Lynx reintroduction research wins UK student award
A student whose research made national and international news has been awarded the first UK Masters Student of the Year Award by the FindAPhD website.
Thomas Ovenden, currently a PhD student at the University of Stirling, conducted his MSc in Environmental Forestry at Bangor University. His masters research project was on the potential to reintroduce the Eurasian lynx, a species extinct in Britain for over 1,000 years.
Tom’s results revealed that Scotland possesses sufficient connected habitat to provide a realistic chance of establishing populations of lynx, provided that the lynx are reintroduced to a suitable site.
In their adjudication, the judges of the Postgrad Awards acknowledged the impact of Tom’s work saying:
“Very few Masters students can claim to have made real world impacts during their Masters degree, but Thomas, whose Masters was his first experience of higher education, achieved national press coverage for his project to reintroduce the lynx into Scotland.”
Tom receives a £500 cash prize as a reward for his hard work, dedication and commitment, and will be featured in the company’s blog pages, showcasing his success so far, his winning application, and his hopes for his future career.
Tom gained direct access to his MSc degree in Environmental Forestry based on his experience in environmental conservation, reflecting Bangor University’s inclusive ethos.
According to his research supervisor, Prof John Healey, Tom absolutely thrived right from the beginning of his degree course and rapidly established himself as one of the highest calibre, most committed members of the class, where he had a catalytic role among the culturally diverse, multinational student group.
“The Bangor MSc in Environmental Forestry caters both for students who are converting to forestry from another discipline, and those in the environmental sector who, like Tom, want to develop their forestry knowledge”, said Professor Healey. “There is a strong emphasis on practical “learning by doing” closely linked to the latest developments in theory, forest management and policy.
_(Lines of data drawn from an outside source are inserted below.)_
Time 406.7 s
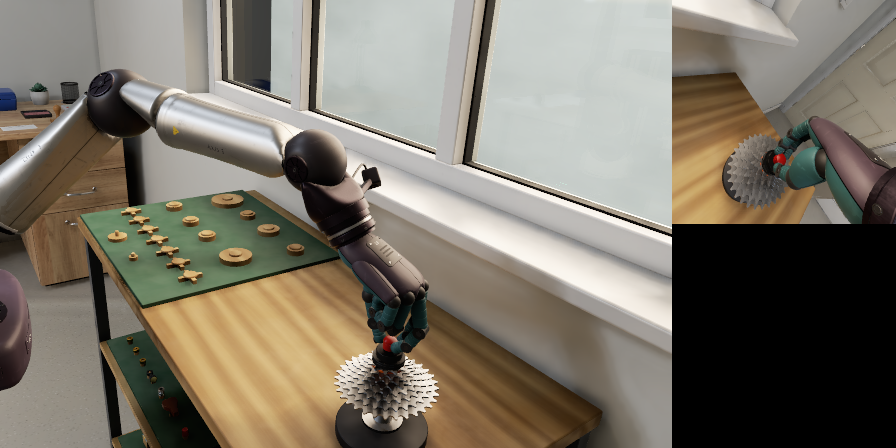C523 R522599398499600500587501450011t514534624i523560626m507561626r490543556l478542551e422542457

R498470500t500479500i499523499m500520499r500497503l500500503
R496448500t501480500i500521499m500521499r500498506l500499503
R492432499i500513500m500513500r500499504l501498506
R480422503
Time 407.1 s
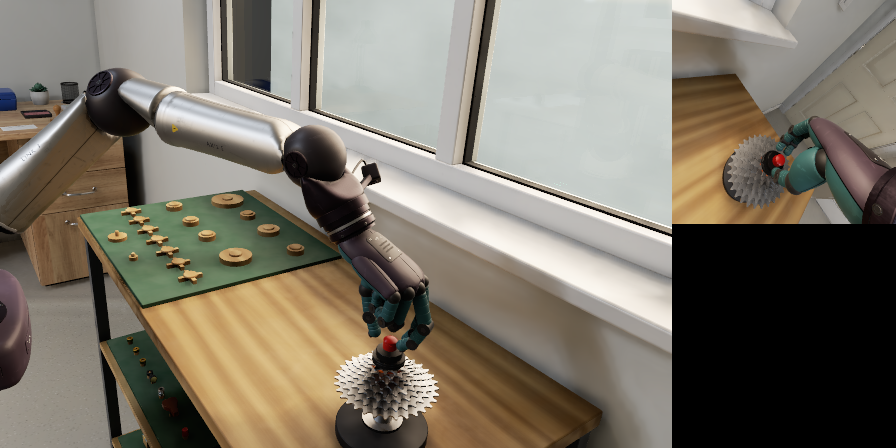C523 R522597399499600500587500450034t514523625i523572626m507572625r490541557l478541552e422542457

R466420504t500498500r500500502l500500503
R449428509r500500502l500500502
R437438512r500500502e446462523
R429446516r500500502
Tom is a great example of the graduates from this degree who have gone on to successful careers in the forestry sector all over the world.”
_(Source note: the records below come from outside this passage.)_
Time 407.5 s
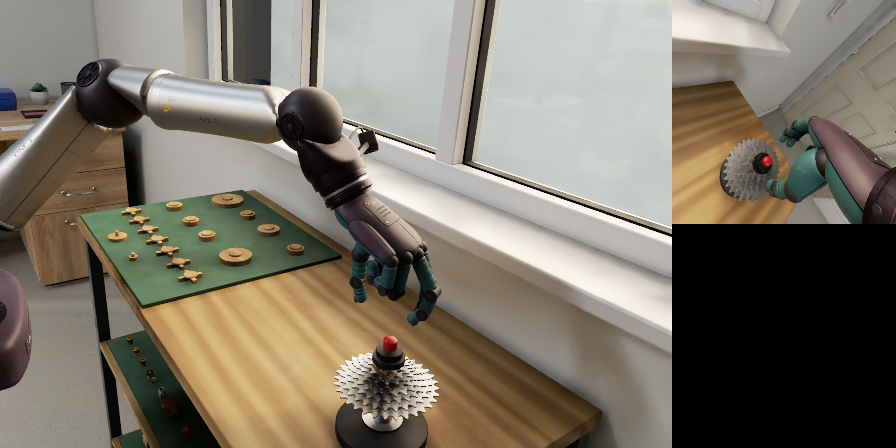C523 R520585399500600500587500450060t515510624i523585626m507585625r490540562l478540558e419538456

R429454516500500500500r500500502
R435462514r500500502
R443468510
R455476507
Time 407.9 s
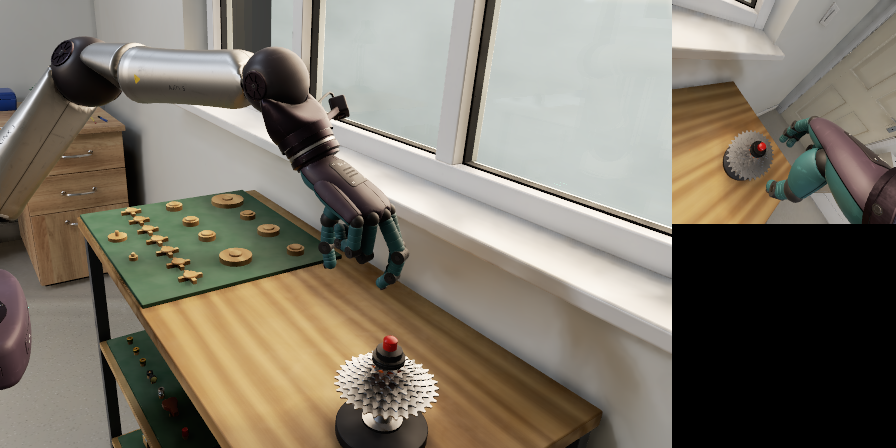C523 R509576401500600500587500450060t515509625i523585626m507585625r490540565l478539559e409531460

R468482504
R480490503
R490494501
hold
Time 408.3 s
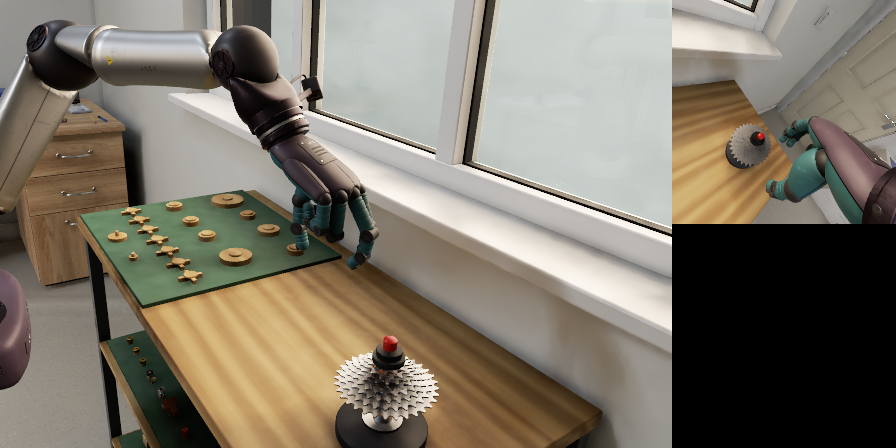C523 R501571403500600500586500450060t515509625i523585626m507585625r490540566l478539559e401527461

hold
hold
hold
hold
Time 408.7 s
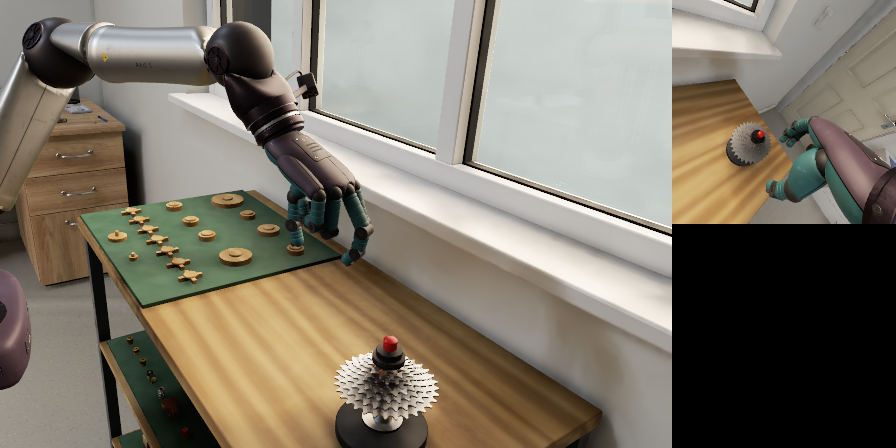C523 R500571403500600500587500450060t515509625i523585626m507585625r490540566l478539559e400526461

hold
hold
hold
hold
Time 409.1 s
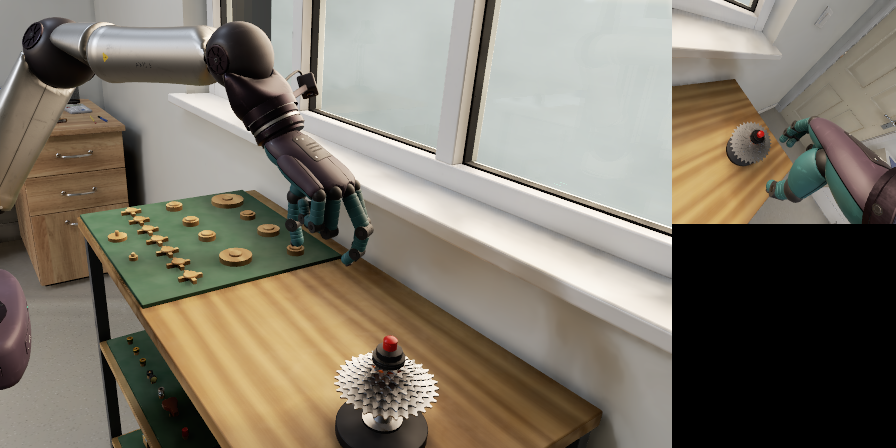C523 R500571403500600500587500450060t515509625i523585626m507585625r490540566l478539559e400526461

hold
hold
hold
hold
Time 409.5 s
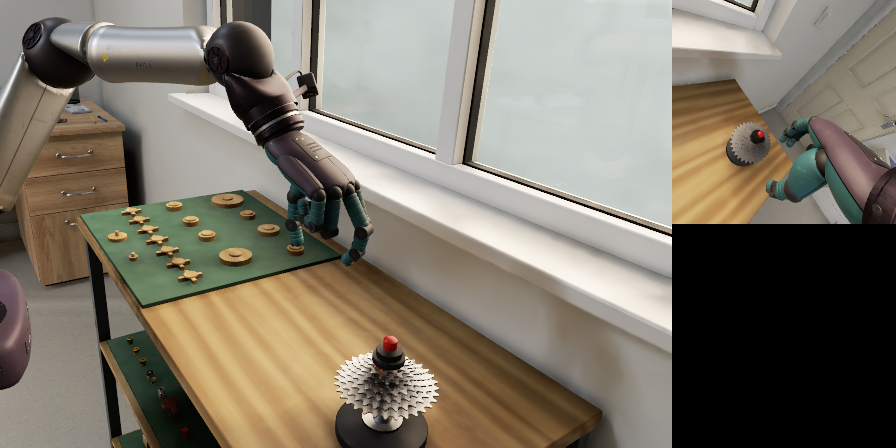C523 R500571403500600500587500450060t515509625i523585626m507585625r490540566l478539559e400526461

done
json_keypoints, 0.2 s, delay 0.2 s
Tom has since successfully won a prestigious PhD studentship at the University of Stirling, funded jointly with the government agency Forest Research.
Tom’s research on reintroducing Eurasian lynx to Scotland was published in the highly respected journal Biological Conservation and attracted a great deal of interest from UK and international news media and conservation organisations. To further promote the impact of this research, Tom has published a short policy brief to explain the implications for conservation policy and practice.
Bangor University’s MSc Environmental Forestry course has been running for more than 25 years, with more than 800 graduates from 88 countries. The course has close links with forestry and environmental organisations in the UK and overseas, and staff of these organisations make regular contributions to the course.